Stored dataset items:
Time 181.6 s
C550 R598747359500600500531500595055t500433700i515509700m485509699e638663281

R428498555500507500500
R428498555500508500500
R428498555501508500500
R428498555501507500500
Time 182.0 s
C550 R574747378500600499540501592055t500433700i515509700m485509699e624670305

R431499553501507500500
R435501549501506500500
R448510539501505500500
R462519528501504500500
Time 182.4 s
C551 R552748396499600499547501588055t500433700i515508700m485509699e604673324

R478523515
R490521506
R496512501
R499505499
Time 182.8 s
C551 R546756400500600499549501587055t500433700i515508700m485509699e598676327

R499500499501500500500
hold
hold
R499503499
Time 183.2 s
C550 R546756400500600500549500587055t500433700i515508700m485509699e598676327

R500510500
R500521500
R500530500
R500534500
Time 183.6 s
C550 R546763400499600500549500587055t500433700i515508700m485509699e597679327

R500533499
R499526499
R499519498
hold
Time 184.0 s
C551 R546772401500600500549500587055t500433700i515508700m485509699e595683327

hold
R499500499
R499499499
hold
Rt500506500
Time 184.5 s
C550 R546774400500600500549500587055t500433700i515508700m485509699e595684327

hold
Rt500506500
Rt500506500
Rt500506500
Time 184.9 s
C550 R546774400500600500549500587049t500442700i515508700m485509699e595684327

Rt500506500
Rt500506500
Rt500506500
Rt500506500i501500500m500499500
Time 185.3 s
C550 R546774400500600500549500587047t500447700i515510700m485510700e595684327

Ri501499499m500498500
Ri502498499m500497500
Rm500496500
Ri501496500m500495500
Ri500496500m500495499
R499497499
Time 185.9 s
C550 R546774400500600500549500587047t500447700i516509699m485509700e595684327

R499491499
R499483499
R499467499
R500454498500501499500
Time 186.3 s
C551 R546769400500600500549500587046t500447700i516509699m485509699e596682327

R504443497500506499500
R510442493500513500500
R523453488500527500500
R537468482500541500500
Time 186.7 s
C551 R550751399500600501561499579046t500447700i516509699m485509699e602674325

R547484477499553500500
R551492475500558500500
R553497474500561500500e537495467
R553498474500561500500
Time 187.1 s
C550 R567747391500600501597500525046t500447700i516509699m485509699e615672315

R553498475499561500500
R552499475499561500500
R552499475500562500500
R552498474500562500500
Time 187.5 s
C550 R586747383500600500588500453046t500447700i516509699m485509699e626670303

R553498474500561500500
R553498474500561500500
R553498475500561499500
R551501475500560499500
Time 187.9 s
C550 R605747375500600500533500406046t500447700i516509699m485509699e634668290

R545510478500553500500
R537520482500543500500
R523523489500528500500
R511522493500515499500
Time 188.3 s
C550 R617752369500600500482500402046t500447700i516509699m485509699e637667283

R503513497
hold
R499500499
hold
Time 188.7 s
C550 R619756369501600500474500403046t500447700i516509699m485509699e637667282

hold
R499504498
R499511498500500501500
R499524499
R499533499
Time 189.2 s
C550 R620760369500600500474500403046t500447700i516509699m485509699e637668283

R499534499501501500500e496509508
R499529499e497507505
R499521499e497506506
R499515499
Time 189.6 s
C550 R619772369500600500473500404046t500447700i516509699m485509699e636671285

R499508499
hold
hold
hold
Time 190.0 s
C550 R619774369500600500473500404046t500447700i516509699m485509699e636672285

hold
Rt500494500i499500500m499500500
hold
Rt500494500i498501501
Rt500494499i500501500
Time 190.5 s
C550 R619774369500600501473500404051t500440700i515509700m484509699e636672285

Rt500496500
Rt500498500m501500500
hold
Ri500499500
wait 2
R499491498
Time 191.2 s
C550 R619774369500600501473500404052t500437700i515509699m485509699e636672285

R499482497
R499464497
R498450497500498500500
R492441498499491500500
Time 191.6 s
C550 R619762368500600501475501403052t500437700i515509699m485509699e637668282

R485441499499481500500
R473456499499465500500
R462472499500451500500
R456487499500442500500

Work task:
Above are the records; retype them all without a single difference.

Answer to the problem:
Time 181.6 s
C550 R598747359500600500531500595055t500433700i515509700m485509699e638663281

R428498555500507500500
R428498555500508500500
R428498555501508500500
R428498555501507500500
Time 182.0 s
C550 R574747378500600499540501592055t500433700i515509700m485509699e624670305

R431499553501507500500
R435501549501506500500
R448510539501505500500
R462519528501504500500
Time 182.4 s
C551 R552748396499600499547501588055t500433700i515508700m485509699e604673324

R478523515
R490521506
R496512501
R499505499
Time 182.8 s
C551 R546756400500600499549501587055t500433700i515508700m485509699e598676327

R499500499501500500500
hold
hold
R499503499
Time 183.2 s
C550 R546756400500600500549500587055t500433700i515508700m485509699e598676327

R500510500
R500521500
R500530500
R500534500
Time 183.6 s
C550 R546763400499600500549500587055t500433700i515508700m485509699e597679327

R500533499
R499526499
R499519498
hold
Time 184.0 s
C551 R546772401500600500549500587055t500433700i515508700m485509699e595683327

hold
R499500499
R499499499
hold
Rt500506500
Time 184.5 s
C550 R546774400500600500549500587055t500433700i515508700m485509699e595684327

hold
Rt500506500
Rt500506500
Rt500506500
Time 184.9 s
C550 R546774400500600500549500587049t500442700i515508700m485509699e595684327

Rt500506500
Rt500506500
Rt500506500
Rt500506500i501500500m500499500
Time 185.3 s
C550 R546774400500600500549500587047t500447700i515510700m485510700e595684327

Ri501499499m500498500
Ri502498499m500497500
Rm500496500
Ri501496500m500495500
Ri500496500m500495499
R499497499
Time 185.9 s
C550 R546774400500600500549500587047t500447700i516509699m485509700e595684327

R499491499
R499483499
R499467499
R500454498500501499500
Time 186.3 s
C551 R546769400500600500549500587046t500447700i516509699m485509699e596682327

R504443497500506499500
R510442493500513500500
R523453488500527500500
R537468482500541500500
Time 186.7 s
C551 R550751399500600501561499579046t500447700i516509699m485509699e602674325

R547484477499553500500
R551492475500558500500
R553497474500561500500e537495467
R553498474500561500500
Time 187.1 s
C550 R567747391500600501597500525046t500447700i516509699m485509699e615672315

R553498475499561500500
R552499475499561500500
R552499475500562500500
R552498474500562500500
Time 187.5 s
C550 R586747383500600500588500453046t500447700i516509699m485509699e626670303

R553498474500561500500
R553498474500561500500
R553498475500561499500
R551501475500560499500
Time 187.9 s
C550 R605747375500600500533500406046t500447700i516509699m485509699e634668290

R545510478500553500500
R537520482500543500500
R523523489500528500500
R511522493500515499500
Time 188.3 s
C550 R617752369500600500482500402046t500447700i516509699m485509699e637667283

R503513497
hold
R499500499
hold
Time 188.7 s
C550 R619756369501600500474500403046t500447700i516509699m485509699e637667282

hold
R499504498
R499511498500500501500
R499524499
R499533499
Time 189.2 s
C550 R620760369500600500474500403046t500447700i516509699m485509699e637668283

R499534499501501500500e496509508
R499529499e497507505
R499521499e497506506
R499515499
Time 189.6 s
C550 R619772369500600500473500404046t500447700i516509699m485509699e636671285

R499508499
hold
hold
hold
Time 190.0 s
C550 R619774369500600500473500404046t500447700i516509699m485509699e636672285

hold
Rt500494500i499500500m499500500
hold
Rt500494500i498501501
Rt500494499i500501500
Time 190.5 s
C550 R619774369500600501473500404051t500440700i515509700m484509699e636672285

Rt500496500
Rt500498500m501500500
hold
Ri500499500
wait 2
R499491498
Time 191.2 s
C550 R619774369500600501473500404052t500437700i515509699m485509699e636672285

R499482497
R499464497
R498450497500498500500
R492441498499491500500
Time 191.6 s
C550 R619762368500600501475501403052t500437700i515509699m485509699e637668282

R485441499499481500500
R473456499499465500500
R462472499500451500500
R456487499500442500500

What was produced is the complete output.